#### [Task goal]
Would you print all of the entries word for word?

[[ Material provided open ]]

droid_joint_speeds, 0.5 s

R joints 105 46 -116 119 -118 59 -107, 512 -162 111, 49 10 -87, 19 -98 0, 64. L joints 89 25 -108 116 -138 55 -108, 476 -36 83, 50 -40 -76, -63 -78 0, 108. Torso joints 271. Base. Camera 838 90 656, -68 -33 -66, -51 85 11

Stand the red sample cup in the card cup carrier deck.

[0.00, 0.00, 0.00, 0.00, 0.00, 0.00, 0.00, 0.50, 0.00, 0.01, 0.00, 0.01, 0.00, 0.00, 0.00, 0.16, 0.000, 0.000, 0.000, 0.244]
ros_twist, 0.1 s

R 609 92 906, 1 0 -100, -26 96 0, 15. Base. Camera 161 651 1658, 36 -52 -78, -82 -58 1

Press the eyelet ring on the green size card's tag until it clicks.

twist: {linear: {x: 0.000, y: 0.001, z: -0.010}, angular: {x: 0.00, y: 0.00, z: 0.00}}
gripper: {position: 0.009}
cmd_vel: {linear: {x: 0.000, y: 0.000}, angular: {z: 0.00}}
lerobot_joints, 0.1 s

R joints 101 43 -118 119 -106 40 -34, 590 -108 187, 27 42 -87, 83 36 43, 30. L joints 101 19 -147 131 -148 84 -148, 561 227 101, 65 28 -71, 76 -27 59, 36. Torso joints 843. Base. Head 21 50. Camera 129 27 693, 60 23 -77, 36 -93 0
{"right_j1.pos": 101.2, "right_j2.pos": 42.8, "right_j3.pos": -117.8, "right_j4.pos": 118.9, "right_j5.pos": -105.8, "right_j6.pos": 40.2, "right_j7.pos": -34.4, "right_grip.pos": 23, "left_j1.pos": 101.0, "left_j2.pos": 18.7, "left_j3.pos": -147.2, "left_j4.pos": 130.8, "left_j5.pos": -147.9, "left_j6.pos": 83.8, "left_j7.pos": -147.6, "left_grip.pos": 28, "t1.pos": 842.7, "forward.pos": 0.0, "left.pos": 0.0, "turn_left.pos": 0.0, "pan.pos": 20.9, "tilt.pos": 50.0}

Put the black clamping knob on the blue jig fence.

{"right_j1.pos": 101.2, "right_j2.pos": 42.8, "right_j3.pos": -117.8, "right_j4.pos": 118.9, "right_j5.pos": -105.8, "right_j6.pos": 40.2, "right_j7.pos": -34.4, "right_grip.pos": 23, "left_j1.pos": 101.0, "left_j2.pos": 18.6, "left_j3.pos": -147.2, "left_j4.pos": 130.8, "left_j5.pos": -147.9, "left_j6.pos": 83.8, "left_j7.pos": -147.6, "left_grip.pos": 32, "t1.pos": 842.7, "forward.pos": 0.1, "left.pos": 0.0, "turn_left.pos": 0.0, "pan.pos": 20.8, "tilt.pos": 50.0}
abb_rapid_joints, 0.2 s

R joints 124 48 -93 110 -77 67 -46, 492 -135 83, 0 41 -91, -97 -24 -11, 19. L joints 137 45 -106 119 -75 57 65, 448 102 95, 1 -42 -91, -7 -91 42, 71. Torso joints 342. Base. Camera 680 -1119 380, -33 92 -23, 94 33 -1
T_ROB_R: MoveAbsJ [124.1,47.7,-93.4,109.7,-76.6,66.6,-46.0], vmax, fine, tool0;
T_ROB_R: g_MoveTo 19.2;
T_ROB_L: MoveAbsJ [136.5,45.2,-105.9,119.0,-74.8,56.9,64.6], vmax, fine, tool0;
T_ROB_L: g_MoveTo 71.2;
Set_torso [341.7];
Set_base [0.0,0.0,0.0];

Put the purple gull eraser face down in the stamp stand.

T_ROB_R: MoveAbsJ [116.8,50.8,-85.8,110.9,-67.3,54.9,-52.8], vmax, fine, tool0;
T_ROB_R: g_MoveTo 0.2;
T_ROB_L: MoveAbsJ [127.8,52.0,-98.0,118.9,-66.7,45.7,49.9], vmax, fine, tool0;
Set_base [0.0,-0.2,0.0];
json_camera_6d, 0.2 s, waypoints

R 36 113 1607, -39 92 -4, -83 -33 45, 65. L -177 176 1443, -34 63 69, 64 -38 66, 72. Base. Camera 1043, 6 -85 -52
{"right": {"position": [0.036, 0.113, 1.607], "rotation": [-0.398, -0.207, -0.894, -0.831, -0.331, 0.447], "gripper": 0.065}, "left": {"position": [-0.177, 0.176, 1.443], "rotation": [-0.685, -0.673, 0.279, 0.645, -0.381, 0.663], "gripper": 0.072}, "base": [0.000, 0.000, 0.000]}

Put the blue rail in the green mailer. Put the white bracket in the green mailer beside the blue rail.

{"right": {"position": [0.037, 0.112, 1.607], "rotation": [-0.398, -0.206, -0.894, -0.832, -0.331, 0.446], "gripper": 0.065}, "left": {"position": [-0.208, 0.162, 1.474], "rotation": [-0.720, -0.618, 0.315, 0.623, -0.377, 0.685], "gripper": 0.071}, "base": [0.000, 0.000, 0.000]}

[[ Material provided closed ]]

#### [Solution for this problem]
droid_joint_speeds, 0.5 s

R joints 105 46 -116 119 -118 59 -107, 512 -162 111, 49 10 -87, 19 -98 0, 64. L joints 89 25 -108 116 -138 55 -108, 476 -36 83, 50 -40 -76, -63 -78 0, 108. Torso joints 271. Base. Camera 838 90 656, -68 -33 -66, -51 85 11

Stand the red sample cup in the card cup carrier deck.

[0.00, 0.00, 0.00, 0.00, 0.00, 0.00, 0.00, 0.50, 0.00, 0.01, 0.00, 0.01, 0.00, 0.00, 0.00, 0.16, 0.000, 0.000, 0.000, 0.244]
ros_twist, 0.1 s

R 609 92 906, 1 0 -100, -26 96 0, 15. Base. Camera 161 651 1658, 36 -52 -78, -82 -58 1

Press the eyelet ring on the green size card's tag until it clicks.

twist: {linear: {x: 0.000, y: 0.001, z: -0.010}, angular: {x: 0.00, y: 0.00, z: 0.00}}
gripper: {position: 0.009}
cmd_vel: {linear: {x: 0.000, y: 0.000}, angular: {z: 0.00}}
lerobot_joints, 0.1 s

R joints 101 43 -118 119 -106 40 -34, 590 -108 187, 27 42 -87, 83 36 43, 30. L joints 101 19 -147 131 -148 84 -148, 561 227 101, 65 28 -71, 76 -27 59, 36. Torso joints 843. Base. Head 21 50. Camera 129 27 693, 60 23 -77, 36 -93 0
{"right_j1.pos": 101.2, "right_j2.pos": 42.8, "right_j3.pos": -117.8, "right_j4.pos": 118.9, "right_j5.pos": -105.8, "right_j6.pos": 40.2, "right_j7.pos": -34.4, "right_grip.pos": 23, "left_j1.pos": 101.0, "left_j2.pos": 18.7, "left_j3.pos": -147.2, "left_j4.pos": 130.8, "left_j5.pos": -147.9, "left_j6.pos": 83.8, "left_j7.pos": -147.6, "left_grip.pos": 28, "t1.pos": 842.7, "forward.pos": 0.0, "left.pos": 0.0, "turn_left.pos": 0.0, "pan.pos": 20.9, "tilt.pos": 50.0}

Put the black clamping knob on the blue jig fence.

{"right_j1.pos": 101.2, "right_j2.pos": 42.8, "right_j3.pos": -117.8, "right_j4.pos": 118.9, "right_j5.pos": -105.8, "right_j6.pos": 40.2, "right_j7.pos": -34.4, "right_grip.pos": 23, "left_j1.pos": 101.0, "left_j2.pos": 18.6, "left_j3.pos": -147.2, "left_j4.pos": 130.8, "left_j5.pos": -147.9, "left_j6.pos": 83.8, "left_j7.pos": -147.6, "left_grip.pos": 32, "t1.pos": 842.7, "forward.pos": 0.1, "left.pos": 0.0, "turn_left.pos": 0.0, "pan.pos": 20.8, "tilt.pos": 50.0}
abb_rapid_joints, 0.2 s

R joints 124 48 -93 110 -77 67 -46, 492 -135 83, 0 41 -91, -97 -24 -11, 19. L joints 137 45 -106 119 -75 57 65, 448 102 95, 1 -42 -91, -7 -91 42, 71. Torso joints 342. Base. Camera 680 -1119 380, -33 92 -23, 94 33 -1
T_ROB_R: MoveAbsJ [124.1,47.7,-93.4,109.7,-76.6,66.6,-46.0], vmax, fine, tool0;
T_ROB_R: g_MoveTo 19.2;
T_ROB_L: MoveAbsJ [136.5,45.2,-105.9,119.0,-74.8,56.9,64.6], vmax, fine, tool0;
T_ROB_L: g_MoveTo 71.2;
Set_torso [341.7];
Set_base [0.0,0.0,0.0];

Put the purple gull eraser face down in the stamp stand.

T_ROB_R: MoveAbsJ [116.8,50.8,-85.8,110.9,-67.3,54.9,-52.8], vmax, fine, tool0;
T_ROB_R: g_MoveTo 0.2;
T_ROB_L: MoveAbsJ [127.8,52.0,-98.0,118.9,-66.7,45.7,49.9], vmax, fine, tool0;
Set_base [0.0,-0.2,0.0];
json_camera_6d, 0.2 s, waypoints

R 36 113 1607, -39 92 -4, -83 -33 45, 65. L -177 176 1443, -34 63 69, 64 -38 66, 72. Base. Camera 1043, 6 -85 -52
{"right": {"position": [0.036, 0.113, 1.607], "rotation": [-0.398, -0.207, -0.894, -0.831, -0.331, 0.447], "gripper": 0.065}, "left": {"position": [-0.177, 0.176, 1.443], "rotation": [-0.685, -0.673, 0.279, 0.645, -0.381, 0.663], "gripper": 0.072}, "base": [0.000, 0.000, 0.000]}

Put the blue rail in the green mailer. Put the white bracket in the green mailer beside the blue rail.

{"right": {"position": [0.037, 0.112, 1.607], "rotation": [-0.398, -0.206, -0.894, -0.832, -0.331, 0.446], "gripper": 0.065}, "left": {"position": [-0.208, 0.162, 1.474], "rotation": [-0.720, -0.618, 0.315, 0.623, -0.377, 0.685], "gripper": 0.071}, "base": [0.000, 0.000, 0.000]}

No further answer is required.